The question asks the following. Find all numbers $n$ such that when you divide $n^2$ by $9$, you get a remainder of $2$.
If two numbers $a$ and $b$ differ by a multiple of $9$, then $a^2$ and $b^2$ have the same remainder on division by $9$. So you need only examine the candidates $n=0$, $n=1$, and so on up to $n=8$. Thus, effectively there is a smallish number of candidates. We might as well examine them all.
Try $n=0$. Then $n^2=0$. The remainder on division by $9$ is $0$, not $2$.
Try $n=1$. Then $n^2=1$. The remainder on division by $9$ is $1$, not $2$.
Try $n=2$. Then $n^2=4$. The remainder on division by $9$ is $4$, not $2$.
Try $n=3$. Then $n^2=9$. The remainder on division by $9$ is $0$, not $2$.
Try $n=4$. Then $n^2=16$. The remainder on division by $9$ is $7$, not $2$.
Continue calculating. You will find that the remainder is never equal to $2$.

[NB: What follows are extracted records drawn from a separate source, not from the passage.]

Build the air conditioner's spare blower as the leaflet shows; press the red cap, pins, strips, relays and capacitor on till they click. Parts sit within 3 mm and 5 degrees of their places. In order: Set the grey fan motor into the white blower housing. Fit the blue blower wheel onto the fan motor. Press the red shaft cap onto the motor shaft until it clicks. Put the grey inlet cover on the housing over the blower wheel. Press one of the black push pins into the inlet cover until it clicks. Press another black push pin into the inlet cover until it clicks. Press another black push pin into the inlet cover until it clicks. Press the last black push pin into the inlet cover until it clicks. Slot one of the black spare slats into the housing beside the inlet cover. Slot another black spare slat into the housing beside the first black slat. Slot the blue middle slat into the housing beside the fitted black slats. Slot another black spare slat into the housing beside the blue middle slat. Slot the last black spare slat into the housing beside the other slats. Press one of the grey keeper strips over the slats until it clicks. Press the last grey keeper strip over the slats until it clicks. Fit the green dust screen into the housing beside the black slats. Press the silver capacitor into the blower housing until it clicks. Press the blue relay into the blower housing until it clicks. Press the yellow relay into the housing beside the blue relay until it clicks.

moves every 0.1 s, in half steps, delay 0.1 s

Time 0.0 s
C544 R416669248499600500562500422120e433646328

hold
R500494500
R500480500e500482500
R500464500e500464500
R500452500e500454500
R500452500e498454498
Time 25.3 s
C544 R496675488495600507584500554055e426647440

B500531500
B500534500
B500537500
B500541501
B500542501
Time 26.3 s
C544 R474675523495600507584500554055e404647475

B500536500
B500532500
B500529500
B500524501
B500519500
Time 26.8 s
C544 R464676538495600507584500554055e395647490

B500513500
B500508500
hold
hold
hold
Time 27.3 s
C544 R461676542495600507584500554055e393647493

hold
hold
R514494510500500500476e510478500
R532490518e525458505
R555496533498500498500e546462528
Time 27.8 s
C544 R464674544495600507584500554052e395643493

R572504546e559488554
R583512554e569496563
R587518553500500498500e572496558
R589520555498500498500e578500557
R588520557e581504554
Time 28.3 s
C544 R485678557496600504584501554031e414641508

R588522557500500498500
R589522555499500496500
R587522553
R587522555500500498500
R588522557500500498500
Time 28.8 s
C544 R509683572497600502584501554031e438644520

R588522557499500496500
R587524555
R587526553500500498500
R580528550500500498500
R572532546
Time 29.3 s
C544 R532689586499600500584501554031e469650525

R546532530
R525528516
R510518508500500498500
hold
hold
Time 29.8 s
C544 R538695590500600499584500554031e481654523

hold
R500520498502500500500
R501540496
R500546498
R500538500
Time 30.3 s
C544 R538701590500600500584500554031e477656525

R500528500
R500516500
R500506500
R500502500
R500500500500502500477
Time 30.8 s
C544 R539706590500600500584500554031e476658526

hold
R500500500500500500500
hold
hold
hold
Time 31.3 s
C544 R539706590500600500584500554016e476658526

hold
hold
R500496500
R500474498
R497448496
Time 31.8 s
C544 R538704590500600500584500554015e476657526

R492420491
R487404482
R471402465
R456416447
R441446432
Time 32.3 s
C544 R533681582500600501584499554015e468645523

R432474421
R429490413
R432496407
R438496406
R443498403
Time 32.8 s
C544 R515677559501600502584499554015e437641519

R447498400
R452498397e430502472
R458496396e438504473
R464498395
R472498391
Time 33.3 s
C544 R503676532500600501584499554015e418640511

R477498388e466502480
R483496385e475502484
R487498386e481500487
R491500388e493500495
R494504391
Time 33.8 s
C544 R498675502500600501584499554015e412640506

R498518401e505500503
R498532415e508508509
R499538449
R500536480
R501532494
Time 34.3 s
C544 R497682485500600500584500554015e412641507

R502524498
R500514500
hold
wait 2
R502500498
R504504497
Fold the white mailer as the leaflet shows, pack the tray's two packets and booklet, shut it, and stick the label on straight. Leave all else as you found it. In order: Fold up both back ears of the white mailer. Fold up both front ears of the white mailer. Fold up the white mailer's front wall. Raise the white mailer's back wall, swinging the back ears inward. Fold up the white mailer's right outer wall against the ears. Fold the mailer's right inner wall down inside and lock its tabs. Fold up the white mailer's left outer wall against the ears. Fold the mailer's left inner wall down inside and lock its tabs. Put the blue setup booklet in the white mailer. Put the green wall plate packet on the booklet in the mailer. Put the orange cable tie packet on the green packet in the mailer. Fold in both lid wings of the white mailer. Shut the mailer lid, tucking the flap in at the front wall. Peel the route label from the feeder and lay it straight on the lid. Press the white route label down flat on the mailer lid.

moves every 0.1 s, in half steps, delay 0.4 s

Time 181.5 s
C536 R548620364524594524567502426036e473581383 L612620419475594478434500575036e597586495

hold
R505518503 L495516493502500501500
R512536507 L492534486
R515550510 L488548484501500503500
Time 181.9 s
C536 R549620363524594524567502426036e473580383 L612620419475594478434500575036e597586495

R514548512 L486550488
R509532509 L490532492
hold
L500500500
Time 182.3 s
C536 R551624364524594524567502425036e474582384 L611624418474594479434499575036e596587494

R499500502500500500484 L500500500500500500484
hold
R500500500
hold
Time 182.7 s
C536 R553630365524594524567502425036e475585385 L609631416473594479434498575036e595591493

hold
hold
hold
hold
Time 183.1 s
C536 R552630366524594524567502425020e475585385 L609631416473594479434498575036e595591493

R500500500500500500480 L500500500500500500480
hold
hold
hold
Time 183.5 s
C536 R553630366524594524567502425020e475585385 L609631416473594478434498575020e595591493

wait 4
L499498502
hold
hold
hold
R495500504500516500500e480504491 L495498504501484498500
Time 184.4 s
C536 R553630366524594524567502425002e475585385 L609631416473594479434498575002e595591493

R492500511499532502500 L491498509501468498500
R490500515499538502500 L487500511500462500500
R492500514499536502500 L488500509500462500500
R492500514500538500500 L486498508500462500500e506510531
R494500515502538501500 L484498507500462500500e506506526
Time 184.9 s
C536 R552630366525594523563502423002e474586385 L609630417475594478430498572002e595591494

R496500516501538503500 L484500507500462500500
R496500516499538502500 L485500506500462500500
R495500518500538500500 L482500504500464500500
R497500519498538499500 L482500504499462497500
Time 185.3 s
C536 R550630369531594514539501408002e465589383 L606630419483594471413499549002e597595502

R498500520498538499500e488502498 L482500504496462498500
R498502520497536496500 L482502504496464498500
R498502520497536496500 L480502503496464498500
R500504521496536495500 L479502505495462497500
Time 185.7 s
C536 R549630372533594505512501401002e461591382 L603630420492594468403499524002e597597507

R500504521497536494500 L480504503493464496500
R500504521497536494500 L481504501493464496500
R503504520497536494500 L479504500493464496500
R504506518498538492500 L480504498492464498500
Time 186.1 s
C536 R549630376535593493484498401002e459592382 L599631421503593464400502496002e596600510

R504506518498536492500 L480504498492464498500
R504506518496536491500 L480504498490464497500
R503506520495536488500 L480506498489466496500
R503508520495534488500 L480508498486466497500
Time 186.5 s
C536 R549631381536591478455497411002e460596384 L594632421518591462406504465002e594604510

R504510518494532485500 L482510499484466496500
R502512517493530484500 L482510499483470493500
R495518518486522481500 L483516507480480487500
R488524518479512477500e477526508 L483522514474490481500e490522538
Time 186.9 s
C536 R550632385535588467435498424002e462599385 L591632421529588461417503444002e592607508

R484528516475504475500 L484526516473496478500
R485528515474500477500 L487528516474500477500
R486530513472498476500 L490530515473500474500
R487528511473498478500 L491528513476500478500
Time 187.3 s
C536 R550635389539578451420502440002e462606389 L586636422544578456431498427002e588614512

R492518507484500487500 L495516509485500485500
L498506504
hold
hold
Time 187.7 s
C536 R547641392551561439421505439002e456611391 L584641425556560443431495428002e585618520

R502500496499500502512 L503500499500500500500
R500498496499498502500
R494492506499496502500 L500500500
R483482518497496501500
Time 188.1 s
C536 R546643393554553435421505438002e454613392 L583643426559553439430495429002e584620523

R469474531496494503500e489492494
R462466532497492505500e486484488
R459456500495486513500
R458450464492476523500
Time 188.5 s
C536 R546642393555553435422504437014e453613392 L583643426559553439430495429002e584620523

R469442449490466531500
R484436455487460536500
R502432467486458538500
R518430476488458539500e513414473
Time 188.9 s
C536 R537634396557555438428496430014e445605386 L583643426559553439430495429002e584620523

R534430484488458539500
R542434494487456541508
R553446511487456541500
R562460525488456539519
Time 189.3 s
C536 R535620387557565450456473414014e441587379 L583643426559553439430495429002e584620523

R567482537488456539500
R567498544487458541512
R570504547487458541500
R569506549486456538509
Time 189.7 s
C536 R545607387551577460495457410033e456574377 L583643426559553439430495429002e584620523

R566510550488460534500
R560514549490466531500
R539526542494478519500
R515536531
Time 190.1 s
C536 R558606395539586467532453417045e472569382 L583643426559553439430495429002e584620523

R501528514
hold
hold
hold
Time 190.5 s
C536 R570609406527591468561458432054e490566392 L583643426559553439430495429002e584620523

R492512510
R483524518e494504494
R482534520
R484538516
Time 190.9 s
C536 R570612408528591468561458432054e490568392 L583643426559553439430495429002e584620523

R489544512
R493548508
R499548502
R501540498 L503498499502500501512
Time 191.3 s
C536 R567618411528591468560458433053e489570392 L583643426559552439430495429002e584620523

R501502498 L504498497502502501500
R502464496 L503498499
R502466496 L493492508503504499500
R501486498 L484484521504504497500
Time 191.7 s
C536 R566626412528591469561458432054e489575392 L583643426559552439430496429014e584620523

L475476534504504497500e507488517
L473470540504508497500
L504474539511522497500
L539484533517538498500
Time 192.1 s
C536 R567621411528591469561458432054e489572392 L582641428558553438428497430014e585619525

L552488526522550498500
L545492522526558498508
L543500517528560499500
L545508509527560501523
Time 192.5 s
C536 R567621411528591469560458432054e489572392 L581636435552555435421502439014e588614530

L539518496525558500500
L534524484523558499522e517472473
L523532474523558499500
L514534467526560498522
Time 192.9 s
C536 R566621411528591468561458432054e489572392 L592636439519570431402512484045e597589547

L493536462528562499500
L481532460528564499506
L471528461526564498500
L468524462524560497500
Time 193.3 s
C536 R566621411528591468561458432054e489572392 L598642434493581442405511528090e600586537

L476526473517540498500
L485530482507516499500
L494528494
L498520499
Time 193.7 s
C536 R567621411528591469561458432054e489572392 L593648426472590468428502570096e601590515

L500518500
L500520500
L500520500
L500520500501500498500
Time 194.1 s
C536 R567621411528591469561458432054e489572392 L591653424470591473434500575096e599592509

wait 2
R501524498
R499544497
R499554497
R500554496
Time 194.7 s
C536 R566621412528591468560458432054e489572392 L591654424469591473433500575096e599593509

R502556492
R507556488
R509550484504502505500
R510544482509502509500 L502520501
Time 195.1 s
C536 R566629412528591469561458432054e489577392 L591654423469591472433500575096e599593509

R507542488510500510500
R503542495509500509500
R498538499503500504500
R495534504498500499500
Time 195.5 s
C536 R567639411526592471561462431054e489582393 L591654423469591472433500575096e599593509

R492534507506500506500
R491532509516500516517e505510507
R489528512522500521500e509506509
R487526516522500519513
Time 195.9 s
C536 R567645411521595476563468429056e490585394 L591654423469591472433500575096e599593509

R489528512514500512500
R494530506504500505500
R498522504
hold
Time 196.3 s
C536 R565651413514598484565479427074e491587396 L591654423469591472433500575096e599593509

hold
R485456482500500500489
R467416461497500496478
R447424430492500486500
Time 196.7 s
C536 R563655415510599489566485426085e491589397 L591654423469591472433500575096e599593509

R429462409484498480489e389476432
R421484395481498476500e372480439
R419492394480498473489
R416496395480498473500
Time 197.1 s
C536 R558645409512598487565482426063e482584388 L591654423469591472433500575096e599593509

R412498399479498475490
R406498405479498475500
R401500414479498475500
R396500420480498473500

There are shortcuts. For example, look at $(9-x)^2=81-18x+x^2$. This has the same remainder on division by $9$ as $x^2$. The numbers $n$ that I have not made explicit calculations for above are $n=9-4$, $9-3$, $9-2$, and $9-1$. Since we have checked that $4$, $3$, $2$, and $1$ don't work, we know without calculating that $5$, $6$, $7$, and $8$ can't work.
If instead of $9$ we had a largish number like $105$, we would certainly not want to examine, one by one, all possibilities. In that case the very nice approach by Jack D'Aurizio would lead us very quickly to the answer.